Déficit d’eau à Dakar : la forte augmentation de la demande en cause (DG Sen’Eau)

Les nouvelles adductions au réseau hydraulique ont augmenté de 50% à Dakar ces trois dernières années, une situation ayant occasionné une hausse de la consommation à l’origine du déficit d’eau noté dans certains quartiers de la capitale, a révélé Jany Arnal, directrice générale de Sen’Eau, en charge de l’exploitation et de la distribution de l’eau potable en zone urbaine et péri-urbaine au Sénégal.

« Sur Dakar, le nombre de compteurs d’eau de bâtiment et d’immeuble a augmenté, en trois ans, de 50%. C’est-à-dire qu’une simple maison s’est transformée en immeuble et plusieurs appartements de plusieurs pièces d’eau, donc des consommations importantes », de l’ordre de 80.000 m3 par jour, a-t-elle indiqué.

Cette situation explique le déficit d’eau noté dans certains quartiers de Dakar, soutient Mme Arnal au terme, ce jeudi, d’une visite des travaux de la troisième usine de traitement d’eau de Keur Momar Sarr (KMS3).

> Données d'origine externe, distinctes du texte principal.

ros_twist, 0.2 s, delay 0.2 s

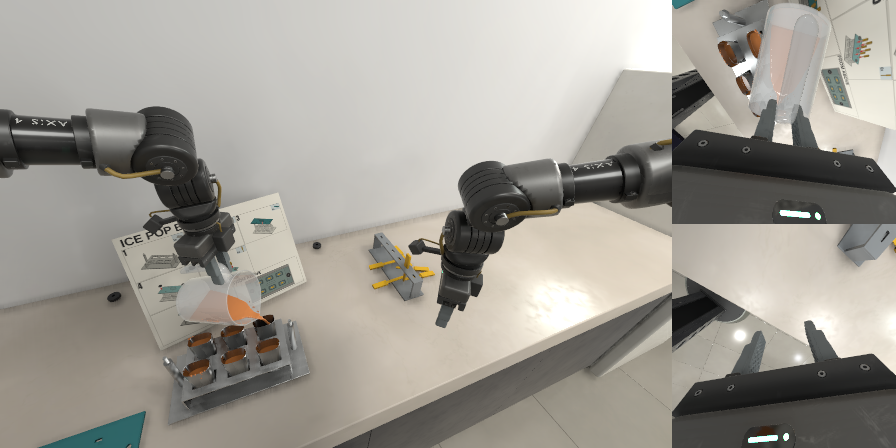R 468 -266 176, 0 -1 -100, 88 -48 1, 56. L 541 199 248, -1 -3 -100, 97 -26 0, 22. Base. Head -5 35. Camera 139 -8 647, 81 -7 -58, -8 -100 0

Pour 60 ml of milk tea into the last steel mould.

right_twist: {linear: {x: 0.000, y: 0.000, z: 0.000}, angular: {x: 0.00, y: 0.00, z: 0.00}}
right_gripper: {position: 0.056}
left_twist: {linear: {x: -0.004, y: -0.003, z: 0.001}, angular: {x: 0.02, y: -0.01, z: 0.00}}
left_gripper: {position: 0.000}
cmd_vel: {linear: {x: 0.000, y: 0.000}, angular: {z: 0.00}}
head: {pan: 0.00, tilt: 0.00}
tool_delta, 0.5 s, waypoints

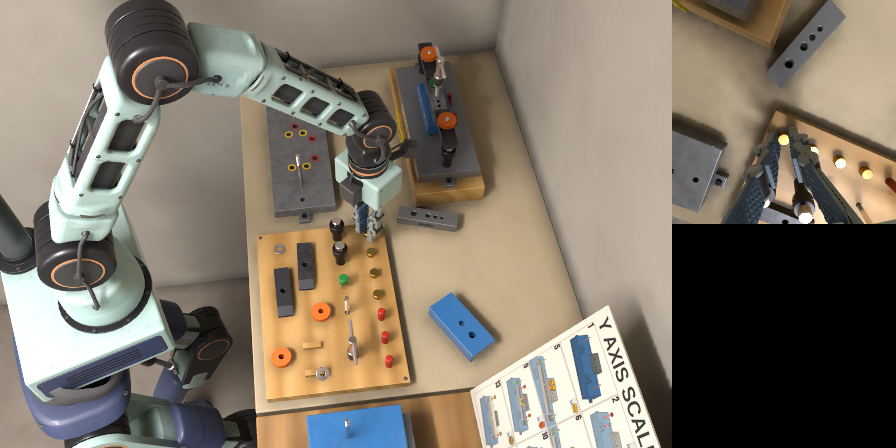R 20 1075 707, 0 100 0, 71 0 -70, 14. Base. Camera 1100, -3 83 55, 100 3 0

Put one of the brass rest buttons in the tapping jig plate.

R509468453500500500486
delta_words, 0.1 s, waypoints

« Aujourd’hui, il y a un manque d’eau dans certains quartiers. Il faut savoir que les consommations en cette période de chaleur augmentent. Nous sommes en période de pointe », sans compter « une évolution démographique et une urbanisation galopante », a-t-elle souligné, en présence de son homologue Charles Fall de la Société nationale des eaux du Sénégal (SONES), chargée de la gestion du patrimoine de l’hydraulique urbaine, du contrôle de la qualité de l’exploitation et de la sensibilisation du public.

Des associations de consommateurs étaient également présentes à cette visite, à l’image du président de la Fédération sénégalaise des associations de consommateurs, l’imam Youssoufa Sarr.

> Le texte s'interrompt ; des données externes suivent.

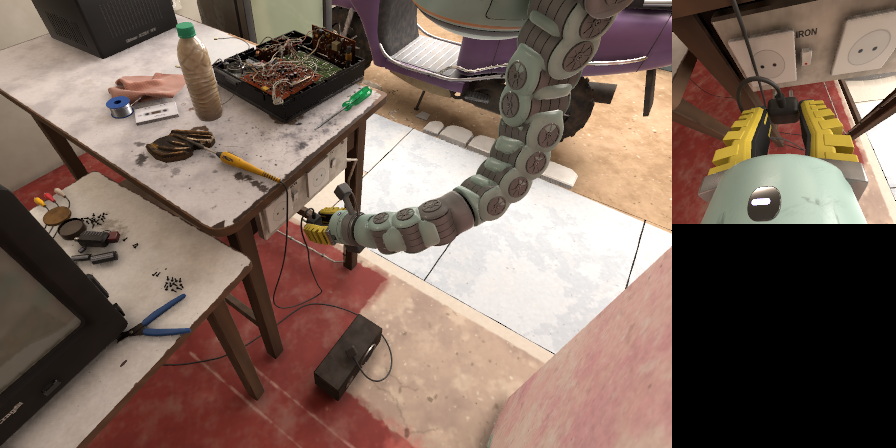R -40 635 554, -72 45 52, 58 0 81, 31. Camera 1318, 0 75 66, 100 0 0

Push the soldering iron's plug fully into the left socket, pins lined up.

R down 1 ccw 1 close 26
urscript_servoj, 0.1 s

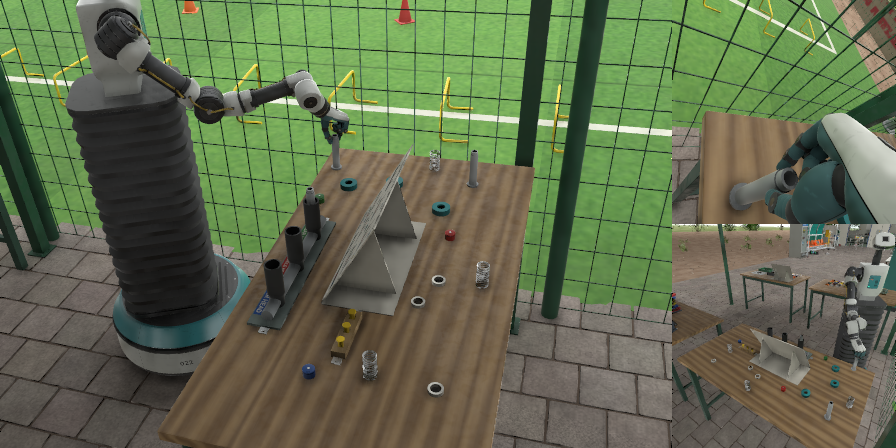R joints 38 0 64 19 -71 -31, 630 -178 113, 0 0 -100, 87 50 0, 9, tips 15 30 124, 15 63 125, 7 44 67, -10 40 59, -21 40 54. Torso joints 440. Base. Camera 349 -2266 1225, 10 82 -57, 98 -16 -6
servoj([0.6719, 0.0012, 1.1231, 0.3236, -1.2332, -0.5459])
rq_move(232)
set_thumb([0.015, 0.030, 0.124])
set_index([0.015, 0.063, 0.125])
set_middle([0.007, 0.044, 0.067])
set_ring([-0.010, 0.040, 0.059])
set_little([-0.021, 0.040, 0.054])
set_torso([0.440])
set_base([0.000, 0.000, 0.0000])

Mme Arnal assure que « tous les ouvrages fonctionnent. Les forages ont été réhabilités et 10 autres équipés », mais face à l’augmentation de la consommation, à l’urbanisation doublée d’une concentration des demandes, « on est parfois en déficit dans certains quartiers, surtout en période de pointe ».

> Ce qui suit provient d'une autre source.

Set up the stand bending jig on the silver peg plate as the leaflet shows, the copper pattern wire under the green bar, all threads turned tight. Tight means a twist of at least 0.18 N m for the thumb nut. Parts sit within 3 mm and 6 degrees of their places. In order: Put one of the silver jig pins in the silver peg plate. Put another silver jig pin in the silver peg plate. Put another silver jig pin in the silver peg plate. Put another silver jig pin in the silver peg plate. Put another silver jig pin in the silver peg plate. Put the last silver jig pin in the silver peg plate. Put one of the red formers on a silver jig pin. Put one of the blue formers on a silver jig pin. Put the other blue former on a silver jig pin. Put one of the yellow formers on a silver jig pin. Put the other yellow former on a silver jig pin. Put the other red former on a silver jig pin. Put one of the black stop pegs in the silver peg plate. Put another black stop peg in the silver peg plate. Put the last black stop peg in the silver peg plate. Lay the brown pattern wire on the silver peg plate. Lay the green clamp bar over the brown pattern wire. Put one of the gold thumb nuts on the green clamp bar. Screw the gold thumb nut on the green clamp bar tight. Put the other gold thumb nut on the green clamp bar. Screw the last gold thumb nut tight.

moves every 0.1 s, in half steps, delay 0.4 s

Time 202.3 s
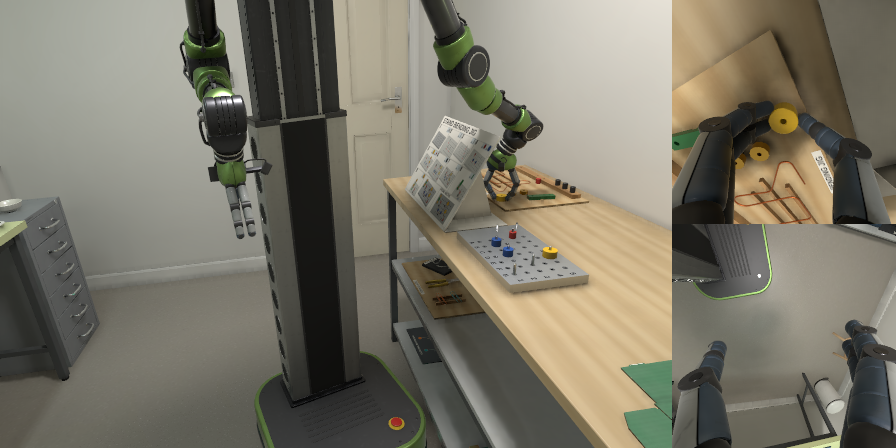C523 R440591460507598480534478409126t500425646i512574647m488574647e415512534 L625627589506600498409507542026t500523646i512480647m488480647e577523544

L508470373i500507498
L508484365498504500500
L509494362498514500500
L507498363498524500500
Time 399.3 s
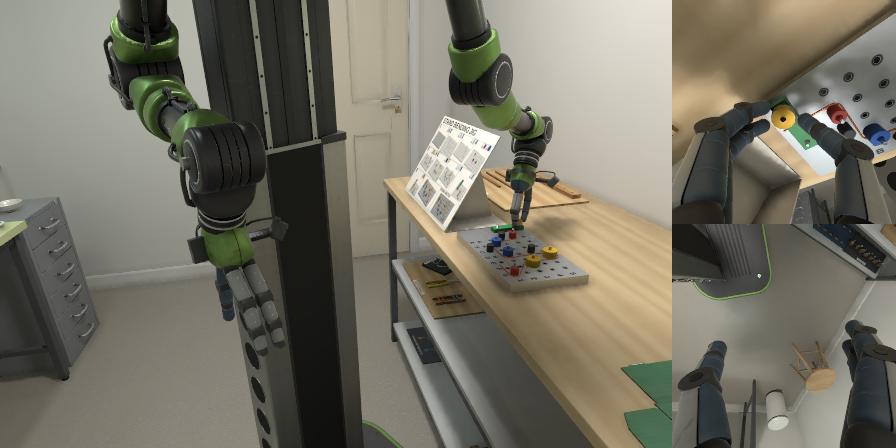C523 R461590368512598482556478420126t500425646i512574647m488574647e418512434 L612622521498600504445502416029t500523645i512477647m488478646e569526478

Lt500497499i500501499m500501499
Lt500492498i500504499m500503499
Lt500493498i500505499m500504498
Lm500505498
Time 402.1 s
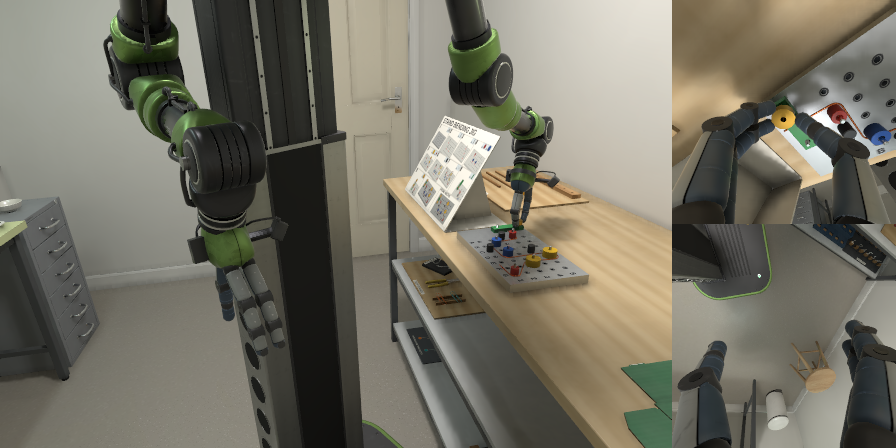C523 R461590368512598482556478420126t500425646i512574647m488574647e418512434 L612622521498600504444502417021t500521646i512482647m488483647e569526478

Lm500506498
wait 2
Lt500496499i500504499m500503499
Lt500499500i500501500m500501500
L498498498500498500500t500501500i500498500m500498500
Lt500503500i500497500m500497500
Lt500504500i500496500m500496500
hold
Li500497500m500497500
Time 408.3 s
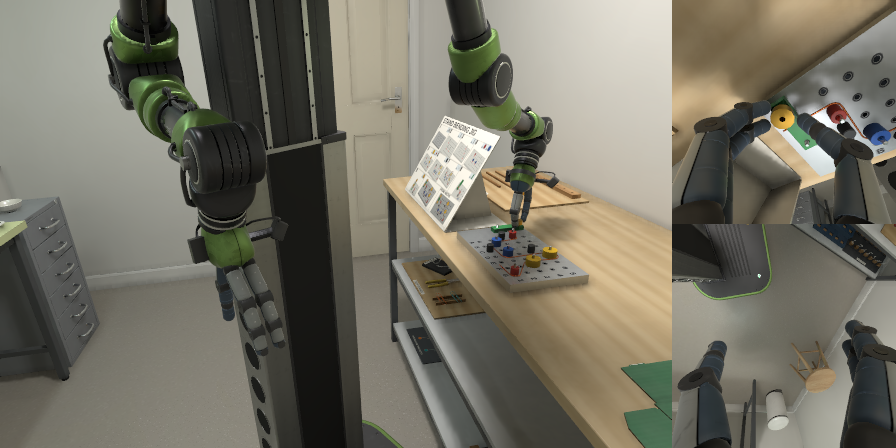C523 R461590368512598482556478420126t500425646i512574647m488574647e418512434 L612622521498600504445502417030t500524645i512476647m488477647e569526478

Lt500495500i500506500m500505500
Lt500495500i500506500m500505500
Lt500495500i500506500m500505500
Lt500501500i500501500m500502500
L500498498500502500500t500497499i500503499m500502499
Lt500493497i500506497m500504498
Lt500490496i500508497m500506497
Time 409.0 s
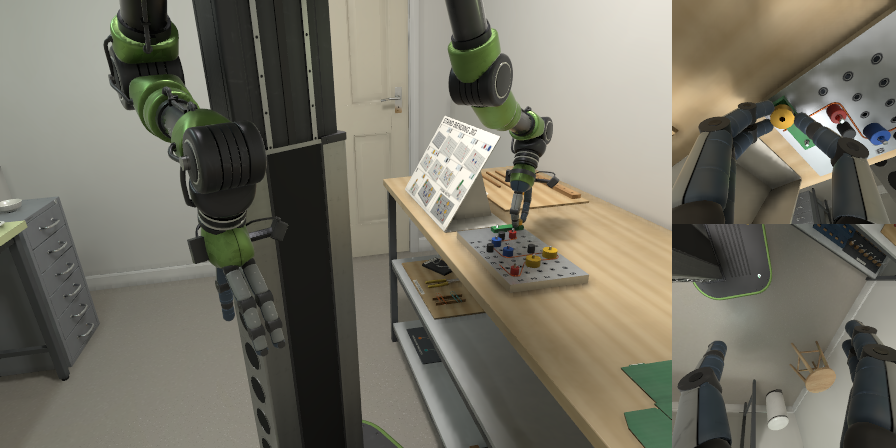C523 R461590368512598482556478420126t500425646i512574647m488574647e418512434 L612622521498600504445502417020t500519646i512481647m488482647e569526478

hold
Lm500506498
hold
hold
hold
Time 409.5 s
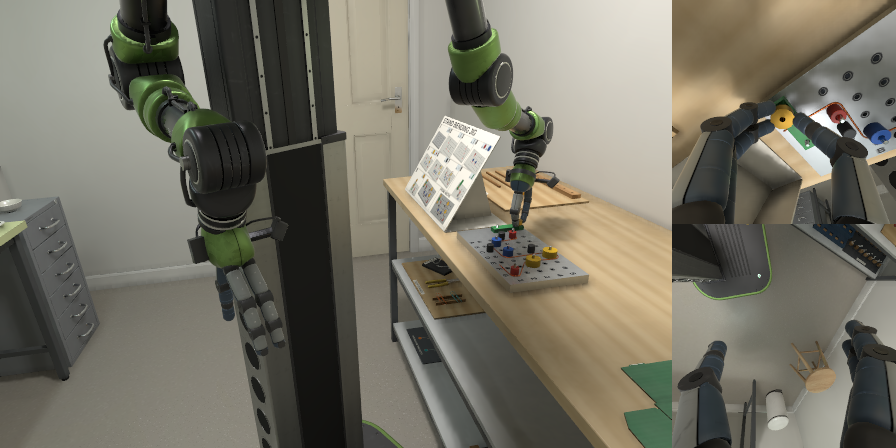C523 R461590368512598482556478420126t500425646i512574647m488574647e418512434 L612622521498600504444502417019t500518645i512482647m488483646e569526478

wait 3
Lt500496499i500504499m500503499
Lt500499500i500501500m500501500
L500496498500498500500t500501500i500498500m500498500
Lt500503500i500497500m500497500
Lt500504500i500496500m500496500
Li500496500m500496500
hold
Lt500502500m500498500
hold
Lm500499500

« L’usine de KMS3 est là pour répondre à ces demandes grandissantes », a-t-elle promis, soulignant que l’équipe appelée à s’occuper de cette usine « de dernière technologie » a été déjà recrutée et formée, a indiqué la DG de Sen’Eau.

Interpellée sur le prix de l’eau, qui aurait augmenté selon certains consommateurs, Jany Arnal a assuré du contraire, puisque le système de facturation reste le même et demeure « lié au compteur d’eau et aux mètres cubes qui sont passés »

« S’il y a des anomalies sur les factures, nous avons des agences d’accueil et nous avons déjà instauré un dialogue avec les associations de consommateurs. Et je vais demander à mon service communication de mettre en contact la directrice clientèle et le représentant de consommateurs pour traiter les cas où il y aurait des anomalies afin d’expliquer la facturation », a-t-elle dit.

La directrice générale de Sen’Eau dit avoir été interpellée sur cette question par beaucoup de personnes, « mais quand nous avons vérifié, nous nous sommes rendu compte qu’il y avait des fuites d’eau à leur niveau qui faisaient monter les m3 ». 

Elle a annoncé que sa société va disposer d’un nouveau logiciel qui va permettre de digitaliser la relève. « Au lieu de relever avec un stylo et de rentrer pour saisir, nous allons le faire avec une sorte de téléphone portable pour pouvoir alerter le client immédiatement, si nous voyons un index anormalement élevé », a-t-elle précisé.

Cette nouvelle technique « sera un plus et permettra de fiabiliser la relève », a-t-elle indiqué, avant de conclure : « Nous avons travaillé avec les associations de consommateurs pour pouvoir éditer, dès l’année prochaine, de nouvelles factures plus compréhensibles et lisibles ».